Minho, soğuk betonda kendi kanının içinde yatarken ölmeyi bekledi. Ölmeyeceğini biliyordu. Babası onu hep öleceğini hissettiği bir anda bırakırdı kendi leşinin ortasında. Böylece oğlunun daha fazla acı çekeceğini biliyordu.

Minho acıyla sırtının üzerine yattı. Daha çok acıdı canı. Sanırım sırtındaki çoğu kemik  kırılmıştı, bedeni buna alışıktı. Ayağa kalkacak güçte hissetmiyordu kendini. Babasının arabasını park ettiği bu kapalı garajda çoğu kez kerpetenle, balyozla, çekiçle veya onun türevinde aletlerle dövülmüştü.

Henüz altı yaşındayken bu garaja ilk girdiği zaman sırf babasının takım setindeki bir kaç eşyayla oynadığı için aynı eşyalar ile gözü göremez hâle gelene kadar babasının kendisini dövdüğü zamanıda hatırlıyordu Minho. Güllümsedi, sanırım çeneside kırılmıştı. Aynı anda acıyla inledi.

Bu sefer uğradığı şiddetin sebebi; kardeşlerinin doğum gününü unutmuş olmasıydı. Minho henüz kendi doğum gününü bile hatırlamazken, o iki küçük kız çocuğun doğum gününü nasıl hatırlayacağını bilmiyordu. Unutmuştu da zaten.

Gecenin bir vakti yine eve geldiğinde direkt buraya sürüklenmemesinin nedeni buydu. Daha önce daha boktan sebeplerden yediği yumrukları hatırlayınca bunun o kadar da fena olmadığını düşündü Minho.

Genzine dolan kanı tükürdüğünde gözünün tekrar karardığını hissetti Minho. Bir daha gözlerini açmak istemedi. Karanlığa hapsolmasına izin verdi zihninin.

...

Minho ertesi gün okula gittiğinde her zamankinden daha korkunç bir hâlde olduğunun farkındaydı. Yinede umursamadı. Çevresindeki herkesin onun bir tür çöküşte olduğunun farkındaydı ama kimse yardım etmek için çaba göstermiyordu.

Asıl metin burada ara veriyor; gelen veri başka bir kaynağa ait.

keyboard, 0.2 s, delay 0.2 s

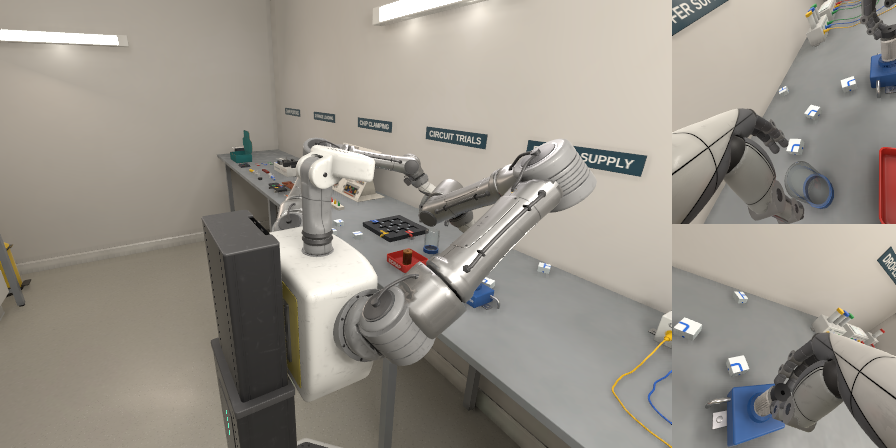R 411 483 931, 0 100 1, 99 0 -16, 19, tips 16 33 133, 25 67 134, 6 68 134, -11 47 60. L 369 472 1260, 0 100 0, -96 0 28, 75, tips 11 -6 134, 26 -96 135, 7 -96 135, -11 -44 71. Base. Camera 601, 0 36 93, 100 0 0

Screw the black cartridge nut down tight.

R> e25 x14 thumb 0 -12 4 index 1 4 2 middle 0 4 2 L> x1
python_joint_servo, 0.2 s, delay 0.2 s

Minho kimsenin acımasına veya ilgisine ihtiyacı olmadığını biliyordu zaten. Bu yüzden bunuda kafaya takmamıştı. Bazen umursamazlığı onu çabuk kırılmaktan kurtarıyordu.

Teneffüste girdiği lavaboda revirden aldığı ağrı bantlarını sırtına yerleştirmeye çalışıyordu. Sırtındaki çizikler; izler, yaralar bir bantla geçmezdi biliyordu ama yinede nefes almasını biraz daha kolaylaştırmak, kendisi için yapabileceği en büyük iyilikti.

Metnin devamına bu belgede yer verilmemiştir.